I have been developing a theory that our stuff multiplies at night when we’re not watching. OK, so it isn’t a particularly rational theory, but admit it, how often do you look around and say “where did all this stuff come from!?”
This seems to be a universal problem in the developed world. No one seems to be immune from the plague of ever expanding piles of possessions. It is especially scary that even for those of us who live in monasteries stuff has a way of accumulating, multiplying and taking up all the space that we allot for it. Even monks and nuns aren’t immune from the tentacles of stuff.
St. Benedict, the founder of monastic life in the west, lived long before the era of cheap, disposable goods. But even in the 6th century when he wrote his rule for monks, he knew the dangers of accumulation. Although Benedict is generally very flexible and pragmatic about monastic life he takes a particularly hard line on the subject of possessions (the polite word for “stuff”). He says “….without an order from the abbot [leader of the monastery], no one may presume to give, receive 3or retain anything as his own, nothing at all—not a book, writing tablets or stylus—in short, not a single item, 4especially since monks may not have the free disposal even of their own bodies and wills. Rule of Benedict chapter 33:2-4
Unlike modern people Benedict wasn’t just worried that his monks would run out of room for their stuff, he knew that the danger was much deeper and more insidious. He knew that our possessions change how we think. The more we own the less freedom we have. Our belongings start to control our lives. Pretty soon we think we “need” all kinds of things. Next, our life is oriented towards accumulating those things that we have convinced ourselves we can’t live without. We need to work harder, make more money, spend more time shopping for all the belongings that we “have to have” or that we simply want in order to make us feel better. Before long we need more space for our possessions, we spend all kinds of time caring for them, maintaining them, sorting through them, cleaning them, getting rid of them, worrying about them. In other words pretty soon we don’t own stuff, it owns us.
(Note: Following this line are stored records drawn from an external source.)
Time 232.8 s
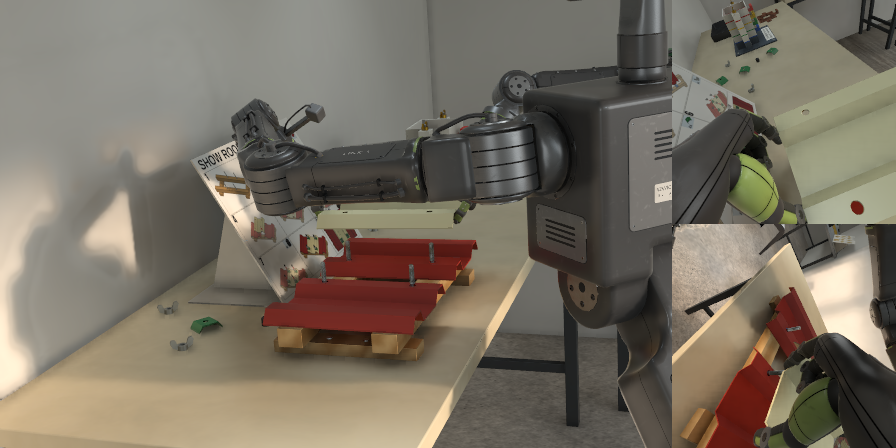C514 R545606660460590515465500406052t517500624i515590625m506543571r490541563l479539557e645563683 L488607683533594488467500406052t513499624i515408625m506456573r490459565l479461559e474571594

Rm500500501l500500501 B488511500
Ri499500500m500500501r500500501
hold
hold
When our stuff starts to own us, rather than vice versa, we have lost a fundamental sense of freedom. For Christians and other people of faith there is a fundamental freedom in knowing and experiencing the reality that everything, our very lives, are a gift from God. Ultimately, as Benedict reminds his monks, we don’t own anything, all that we think we own is really a gift that we don’t necessarily or even particularly deserve. If we are able to truly embrace this reality then there is a paradoxical freedom. If we aren’t entitled to anything, much less a house full of stuff, then we can begin to be grateful. Instead of complaining, feeling empty, focused on what we want, we can begin to just appreciate the gift of our most basic and fundamental possessions. Most of us live in houses that are palatial by the world’s standards. We feast at vast banquets every day. We have hot, running water on demand. Automobiles take us wherever we want to go, whenever we want to go. And those are just the material possessions.
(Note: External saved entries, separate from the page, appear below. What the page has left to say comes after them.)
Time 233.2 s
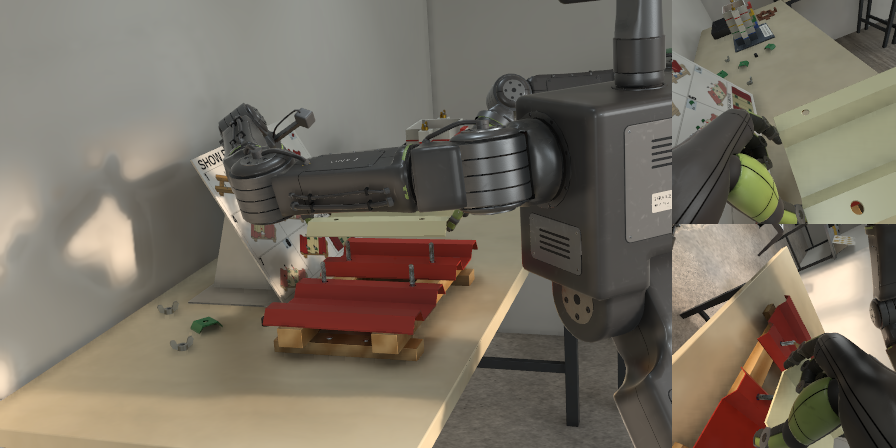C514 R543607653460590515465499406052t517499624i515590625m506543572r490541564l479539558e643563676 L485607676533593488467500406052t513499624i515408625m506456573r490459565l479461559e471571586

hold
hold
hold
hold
Even those of us who live the contemporary monastic way of life don’t live up to Benedict’s strict standards. We don’t own a lot (we don’t have enough room to accumulate a lot!) but we do have personal possessions. But we do make a commitment to struggle with the siren song of stuff. In the monastery our temptations may not be much different from those outside the monastery but by living in community with a common commitment to a simple life centered on God, we can perhaps accumulate less stuff and become less enmeshed in its grip. Monastic life is a chance to begin to divest ourselves of a sense of entitlement. We have to take a cold, hard look at what we really need and not just what we want. It isn’t easy, one person’s “want” is another person’s “need.” But hopefully our common struggle is a witness that if we begin to disentangle ourselves from the tentacles of our possessions there is a possibility for a life of freedom, gratitude and peace, a reward that seems more than worth the cost of a lot of stuff. When we begin to really divest ourselves of our sense of entitlement, when we reach a place where we can just give thanks for what we have, then perhaps that is the place where transformation really begins.